Monday, October 27, 2003

Longhorn and old code

Microsoft PDC 2003 is underway in Los Angeles this week. Main focus this year is Longhorn, the next version of Windows. Lots of press buzz for something that's not likely to ship until 2006. During Gates keynote they demonstrated how Longhorn was capable of doing all sorts of flashy things. I think it's pretty funny that they made a point in showing that VisiCalc, a 20 year-old DOS program, still runs on Longhorn. As Dan Bricklin points out, one reason that VisiCalc is even able to be shown now is that someone kept a bootleg non copy-protected version around. The original program would only run from 5-1/4" copy-protected floppies. Does anyone use 5-1/4" floppy drives any more? On a machine that's capable of running Longhorn? That would be compatible with 20-year-old copy protection code? Not too likely.

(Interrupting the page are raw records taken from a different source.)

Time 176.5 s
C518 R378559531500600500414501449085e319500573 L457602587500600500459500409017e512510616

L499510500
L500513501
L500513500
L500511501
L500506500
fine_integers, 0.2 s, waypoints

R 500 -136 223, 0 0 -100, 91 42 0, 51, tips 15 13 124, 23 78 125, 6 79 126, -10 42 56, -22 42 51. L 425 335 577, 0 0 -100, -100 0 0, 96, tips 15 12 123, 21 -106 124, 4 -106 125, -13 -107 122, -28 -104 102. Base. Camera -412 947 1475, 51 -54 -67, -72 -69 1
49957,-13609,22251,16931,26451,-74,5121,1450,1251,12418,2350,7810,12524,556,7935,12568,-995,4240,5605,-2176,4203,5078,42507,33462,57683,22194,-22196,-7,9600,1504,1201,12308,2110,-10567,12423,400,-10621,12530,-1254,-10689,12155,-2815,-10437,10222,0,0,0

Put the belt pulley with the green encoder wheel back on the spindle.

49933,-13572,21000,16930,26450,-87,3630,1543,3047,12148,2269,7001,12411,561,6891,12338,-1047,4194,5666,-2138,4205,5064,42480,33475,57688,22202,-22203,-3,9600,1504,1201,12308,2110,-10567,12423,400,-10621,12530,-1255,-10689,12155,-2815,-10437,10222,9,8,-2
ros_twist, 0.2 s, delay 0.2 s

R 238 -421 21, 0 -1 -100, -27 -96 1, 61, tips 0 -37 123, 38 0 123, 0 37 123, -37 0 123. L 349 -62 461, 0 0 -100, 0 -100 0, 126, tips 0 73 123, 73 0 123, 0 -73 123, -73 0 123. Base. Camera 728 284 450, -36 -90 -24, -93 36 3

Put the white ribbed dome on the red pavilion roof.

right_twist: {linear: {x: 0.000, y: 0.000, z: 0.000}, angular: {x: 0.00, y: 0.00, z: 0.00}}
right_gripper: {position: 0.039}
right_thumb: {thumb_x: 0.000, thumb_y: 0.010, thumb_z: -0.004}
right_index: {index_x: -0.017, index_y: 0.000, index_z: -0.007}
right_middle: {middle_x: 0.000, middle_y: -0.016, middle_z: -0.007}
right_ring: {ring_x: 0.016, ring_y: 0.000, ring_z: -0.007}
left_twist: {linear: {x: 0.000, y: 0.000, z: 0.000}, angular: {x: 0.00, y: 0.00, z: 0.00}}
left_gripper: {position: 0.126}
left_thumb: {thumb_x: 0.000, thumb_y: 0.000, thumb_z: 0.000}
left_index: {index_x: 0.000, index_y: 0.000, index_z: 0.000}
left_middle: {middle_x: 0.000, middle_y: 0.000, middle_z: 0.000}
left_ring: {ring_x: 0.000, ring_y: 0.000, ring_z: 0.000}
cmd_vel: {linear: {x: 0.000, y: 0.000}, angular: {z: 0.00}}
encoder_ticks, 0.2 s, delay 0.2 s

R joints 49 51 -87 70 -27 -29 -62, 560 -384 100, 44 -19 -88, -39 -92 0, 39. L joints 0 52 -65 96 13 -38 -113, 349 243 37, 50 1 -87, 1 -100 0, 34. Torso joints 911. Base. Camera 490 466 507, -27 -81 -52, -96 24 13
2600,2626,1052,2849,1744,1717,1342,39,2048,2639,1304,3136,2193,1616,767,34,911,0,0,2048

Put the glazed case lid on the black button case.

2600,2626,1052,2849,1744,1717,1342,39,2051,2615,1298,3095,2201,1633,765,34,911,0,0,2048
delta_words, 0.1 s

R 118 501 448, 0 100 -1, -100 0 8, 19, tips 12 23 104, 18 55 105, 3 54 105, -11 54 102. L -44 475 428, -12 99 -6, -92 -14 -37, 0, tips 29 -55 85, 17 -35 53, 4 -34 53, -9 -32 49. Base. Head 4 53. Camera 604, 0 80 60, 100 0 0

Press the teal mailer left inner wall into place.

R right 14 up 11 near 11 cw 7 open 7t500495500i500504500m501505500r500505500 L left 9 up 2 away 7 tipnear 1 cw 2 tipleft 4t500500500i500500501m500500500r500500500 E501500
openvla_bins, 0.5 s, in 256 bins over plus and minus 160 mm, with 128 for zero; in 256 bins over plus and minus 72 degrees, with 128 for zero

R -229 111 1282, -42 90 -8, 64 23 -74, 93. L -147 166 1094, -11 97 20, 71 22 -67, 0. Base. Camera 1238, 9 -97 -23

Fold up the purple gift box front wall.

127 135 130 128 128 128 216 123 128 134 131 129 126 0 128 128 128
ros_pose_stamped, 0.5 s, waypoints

The interesting related problem here is that we can jump through hoops to make new environments capable of running old code; in some cases writing OS or processor emulators to fool the old code into working. But if we can't actually get access to the bits of the old programs and data, the effort is moot. I've got old Iomega® Jaz cartridges, NeXT optical disks, digital backup tapes, cartridge tapes and even some old 9-track magnetic tapes lying around. Except for the Jaz media, I don't have appropriate hardware to get the data off any of these media. And even if I have the hardware, I don't necessarily have appropriate drivers or applications to read the data. And digital media degrades over time so some of the old media may be worthless by now. In recent years I've been burning CD-ROMs for backups, I wonder how long it will be before these fall into the same technology dustbin as the other media?